マルコ福音書が伝える、イエスがバプテスマのヨハネから洗礼を受けたあと「主の僕」としての活動を始める前に「サタンの試みを40日間40夜受けた」との表現は、イエスが育った家を離れ、ユダヤ教の学びと修行(修験)を行っているところに赴き、数年か十年かわかりませんが、エッセネ派などの修行の場で、労働しながらモーセ五書や預言者の書や諸書、伝えられている律法などについて学びつつ、必要な修行していた内容の表現だと思われます。イエスが取り組んだ、世の闇に置かれた「神の子たち」を救うための第一のテーマが(テレビドラマのあんぱんまんではありませんが)飢餓の苦しみと食べ物の分かち合いだったと思うのです。イエスの元に集まってきた、いわば数多の難民たちに、わずかな魚とパンから始める“炊き出し”のような活動は、おそらく何度も繰り返されたイエスたちの活動だったのでしょう。
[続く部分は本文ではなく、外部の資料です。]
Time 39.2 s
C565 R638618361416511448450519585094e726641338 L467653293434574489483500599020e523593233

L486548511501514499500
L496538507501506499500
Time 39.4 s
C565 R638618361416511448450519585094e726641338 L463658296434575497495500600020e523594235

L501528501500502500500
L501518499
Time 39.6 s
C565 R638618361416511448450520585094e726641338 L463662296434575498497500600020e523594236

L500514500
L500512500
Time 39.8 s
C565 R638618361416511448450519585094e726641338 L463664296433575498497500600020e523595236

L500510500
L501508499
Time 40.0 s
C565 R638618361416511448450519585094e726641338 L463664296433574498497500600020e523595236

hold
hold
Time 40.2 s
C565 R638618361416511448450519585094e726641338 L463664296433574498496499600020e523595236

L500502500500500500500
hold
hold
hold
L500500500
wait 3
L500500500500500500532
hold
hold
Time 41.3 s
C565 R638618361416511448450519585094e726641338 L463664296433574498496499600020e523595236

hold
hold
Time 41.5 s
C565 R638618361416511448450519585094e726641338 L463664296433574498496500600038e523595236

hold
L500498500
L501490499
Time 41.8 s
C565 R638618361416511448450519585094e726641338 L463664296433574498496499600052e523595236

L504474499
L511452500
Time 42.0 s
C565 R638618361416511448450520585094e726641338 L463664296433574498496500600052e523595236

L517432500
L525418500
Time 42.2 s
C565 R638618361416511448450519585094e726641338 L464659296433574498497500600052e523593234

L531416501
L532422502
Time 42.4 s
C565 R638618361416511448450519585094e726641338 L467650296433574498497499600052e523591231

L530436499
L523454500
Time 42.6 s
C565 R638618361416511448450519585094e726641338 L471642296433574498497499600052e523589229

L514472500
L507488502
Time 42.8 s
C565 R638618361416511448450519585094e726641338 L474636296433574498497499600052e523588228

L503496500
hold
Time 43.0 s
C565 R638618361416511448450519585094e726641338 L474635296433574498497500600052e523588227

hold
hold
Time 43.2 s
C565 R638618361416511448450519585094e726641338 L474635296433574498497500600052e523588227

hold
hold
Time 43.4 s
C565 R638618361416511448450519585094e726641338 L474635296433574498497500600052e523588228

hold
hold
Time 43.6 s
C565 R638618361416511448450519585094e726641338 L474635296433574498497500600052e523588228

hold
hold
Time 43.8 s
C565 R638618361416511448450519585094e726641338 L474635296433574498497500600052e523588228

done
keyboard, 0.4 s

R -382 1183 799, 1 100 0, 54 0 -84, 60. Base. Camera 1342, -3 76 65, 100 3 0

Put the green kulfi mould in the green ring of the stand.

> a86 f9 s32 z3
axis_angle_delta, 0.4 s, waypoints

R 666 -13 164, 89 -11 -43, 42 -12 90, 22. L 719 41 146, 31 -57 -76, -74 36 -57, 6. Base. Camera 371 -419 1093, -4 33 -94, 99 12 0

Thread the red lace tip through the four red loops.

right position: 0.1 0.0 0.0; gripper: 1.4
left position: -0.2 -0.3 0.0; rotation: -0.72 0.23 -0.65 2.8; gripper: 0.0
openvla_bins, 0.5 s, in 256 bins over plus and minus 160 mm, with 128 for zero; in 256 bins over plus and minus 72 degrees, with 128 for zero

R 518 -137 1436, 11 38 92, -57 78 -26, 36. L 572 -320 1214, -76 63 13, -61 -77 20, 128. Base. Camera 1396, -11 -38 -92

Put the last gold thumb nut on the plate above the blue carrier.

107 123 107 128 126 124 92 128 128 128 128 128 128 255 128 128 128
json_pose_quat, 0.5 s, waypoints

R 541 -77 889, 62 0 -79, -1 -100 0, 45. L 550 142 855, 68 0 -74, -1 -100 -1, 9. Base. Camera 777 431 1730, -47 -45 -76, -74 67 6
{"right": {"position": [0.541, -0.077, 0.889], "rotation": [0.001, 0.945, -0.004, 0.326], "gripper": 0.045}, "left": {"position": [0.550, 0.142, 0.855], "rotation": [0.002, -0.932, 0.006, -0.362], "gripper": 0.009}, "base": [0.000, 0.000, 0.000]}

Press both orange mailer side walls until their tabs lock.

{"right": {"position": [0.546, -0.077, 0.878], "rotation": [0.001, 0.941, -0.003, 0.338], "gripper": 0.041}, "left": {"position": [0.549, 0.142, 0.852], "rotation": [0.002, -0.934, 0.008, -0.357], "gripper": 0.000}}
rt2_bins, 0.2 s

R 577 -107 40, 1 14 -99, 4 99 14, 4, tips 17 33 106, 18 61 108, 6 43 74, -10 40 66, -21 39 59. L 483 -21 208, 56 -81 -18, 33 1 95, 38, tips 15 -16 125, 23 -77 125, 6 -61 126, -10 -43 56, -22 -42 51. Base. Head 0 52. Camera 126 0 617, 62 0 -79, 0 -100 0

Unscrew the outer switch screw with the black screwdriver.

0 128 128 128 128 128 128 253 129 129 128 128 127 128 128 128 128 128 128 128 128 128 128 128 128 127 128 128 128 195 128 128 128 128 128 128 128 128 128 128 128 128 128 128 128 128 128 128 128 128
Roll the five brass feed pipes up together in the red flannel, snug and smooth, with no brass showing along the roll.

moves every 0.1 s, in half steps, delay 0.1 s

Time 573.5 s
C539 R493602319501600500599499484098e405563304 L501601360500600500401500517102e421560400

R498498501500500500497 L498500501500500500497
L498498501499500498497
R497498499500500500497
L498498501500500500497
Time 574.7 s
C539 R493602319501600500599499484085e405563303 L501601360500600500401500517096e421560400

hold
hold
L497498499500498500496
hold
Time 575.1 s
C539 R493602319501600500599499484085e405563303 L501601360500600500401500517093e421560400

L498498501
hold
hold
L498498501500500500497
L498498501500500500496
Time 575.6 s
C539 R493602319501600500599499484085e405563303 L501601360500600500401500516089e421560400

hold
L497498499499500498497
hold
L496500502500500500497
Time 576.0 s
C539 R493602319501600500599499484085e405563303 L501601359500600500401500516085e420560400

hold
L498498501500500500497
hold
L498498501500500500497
二番目の試練は神殿のてっぺんから地上に飛び降りて、神に守られている姿を示すというものでした。かつての預言者たちが主に祈ることによって雨を降らせ、対決した他の呪術師を退けたように、イエスも神にお願いして神を動かせば良い、というわけです。神殿側は「何が神を喜ばせ、何が神を怒らせるか」を決め、病気や不幸を不信仰ゆえに神を怒らせたのであり、神を宥めるための供え物や献金を指示していました。善悪や赦し、救いの基準を神殿側が決めることは神との取り引き(神の私物化)が行われていたわけです。祭司たちや律法学者たちは、自分たちは清く正しく、神さまと取り引きができると信じていたのでしょう。神殿側のこのような“信仰”とどう対峙していくかが二番目のテーマだったのでしょう。
三番目はこの世の栄華、権力、武力、財力・富への依存(信仰)から、天地万物の創造神、ひとり一人、一つ一つのいのちが、“いのちの主”なる神への回帰すること、神の子たちが神に帰ることを手伝うのが預言者の役割と理解していたのでしょう。